Why is
growth necessary for business survival.?
It is one of the great business truths that it
is very difficult, probably impossible, to maintain a business revenues and
costs at a constant level. There is always erosion of revenues that is rarely
mirrored by a reduction in costs. So standing still is not an option unless
oblivion is part of the plan.
The erosion
of revenues is caused by a variety of reasons, one of them being the loss of
customers or low customer loyalty. I recently came across again a piece of old research
about why customers defect from an organisation which, whether absolutely
correct or not, brings into focus the hard edged commercial value of loyalty.
- 1% Die- 4% Move Away
- 5% Friendship Links
- 10% Competitor Activities
- 12% Product Dissatisfaction
- 68% Indifferent Service Performance
These can be
subdivided generally into two groups .
Uncontrollable
Customer Loss and Controllable Customer Loss.
The first 4
factors (20% ) are more or less uncontrollable. Those that die definitely will
not buy much in the future and the others are difficult to manage on a
strategic basis. This indicates that an organisation with a customer churn of
20% is likely to have to replace 4% of its revenue simply to maintain the
status quo. However. if it does not pay attention to the Controllable Factors
(80%) then another 16% of its revenue is at risk and at that rate it is not
difficult to see how rapidly oblivion could arrive. Yet it is very rare to find
an organisation whose sales or growth plan includes an element that addresses
the controllable loss issue. The sales focus usually is very heavily on new
business, new sales to new customers. Whereas repeat/additional sales to
existing customers (loyalty) figures less prominently.

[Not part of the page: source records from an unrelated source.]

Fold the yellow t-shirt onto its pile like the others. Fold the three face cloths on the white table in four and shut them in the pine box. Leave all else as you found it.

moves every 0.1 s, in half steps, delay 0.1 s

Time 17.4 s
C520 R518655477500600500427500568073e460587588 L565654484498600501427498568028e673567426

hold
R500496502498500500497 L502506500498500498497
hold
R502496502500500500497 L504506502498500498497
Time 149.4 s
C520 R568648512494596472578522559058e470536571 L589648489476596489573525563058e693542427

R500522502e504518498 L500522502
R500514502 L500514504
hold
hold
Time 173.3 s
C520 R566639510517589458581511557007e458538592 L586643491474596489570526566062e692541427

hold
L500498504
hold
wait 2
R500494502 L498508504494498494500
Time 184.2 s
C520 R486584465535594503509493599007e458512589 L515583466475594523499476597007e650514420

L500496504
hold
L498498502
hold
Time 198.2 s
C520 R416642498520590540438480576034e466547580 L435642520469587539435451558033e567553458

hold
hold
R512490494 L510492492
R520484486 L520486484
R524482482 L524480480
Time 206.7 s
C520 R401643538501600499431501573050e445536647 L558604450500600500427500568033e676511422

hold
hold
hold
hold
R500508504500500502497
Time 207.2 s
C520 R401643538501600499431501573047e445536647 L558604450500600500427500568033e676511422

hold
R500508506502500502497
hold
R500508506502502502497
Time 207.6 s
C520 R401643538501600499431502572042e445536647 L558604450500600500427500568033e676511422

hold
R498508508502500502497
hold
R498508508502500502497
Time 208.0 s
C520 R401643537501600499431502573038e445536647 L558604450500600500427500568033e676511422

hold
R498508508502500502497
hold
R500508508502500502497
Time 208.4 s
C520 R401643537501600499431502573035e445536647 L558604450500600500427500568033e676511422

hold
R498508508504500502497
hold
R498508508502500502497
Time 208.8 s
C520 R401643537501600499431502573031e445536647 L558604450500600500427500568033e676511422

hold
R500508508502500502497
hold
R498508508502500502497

So if the major strategic growth plan abandons
the controllable 16% of revenue that is
at risk by not addressing its root cause, poor product and service performance,
and sets sales off to replace the whole 20% necessary to get the revenue level
required to stand still is this the most sensible approach?
If the
controllable losses could be entirely eliminated the same sales effort and
energy would produce 16% revenue growth, or alternatively the sales costs required
to maintain the status quo could be reduced. There is of course a cost to
resolving the controllable loss issue but that is usually more of an investment
in improved product, premises, process and people performance which when done
remains a permanent on-going performance improvement and competitive benefit to
the organisation likely to yield protection from controllable losses in the future
Depending on
the sector in question It is possible to produce simple or very complicated
mathematical models to justify an investment
in loyalty as a sensible business strategy to substantially reduce the
sales effort required to achieve a given growth objective.
Many markets
are still in uncertain economic times so would it be better to resolve the loss
of revenue caused by poor service performance and thereby enable the
organisation to focus its sales effort on getting the number and kind of customers
it needs to achieve it growth objectives rather than having to chase the need to get as
many customers as it can simply to replace lost revenue?
Many
organisations manage sales and loyalty within different functions which raises the question
that if growth optimisation is dependent on maximising the combined effect of
loyalty and sales are organisations structured in a way that gives them the
best opportunity to grow revenue?
Philip Forrest
Different methods should be looked upon for a successful month on sales.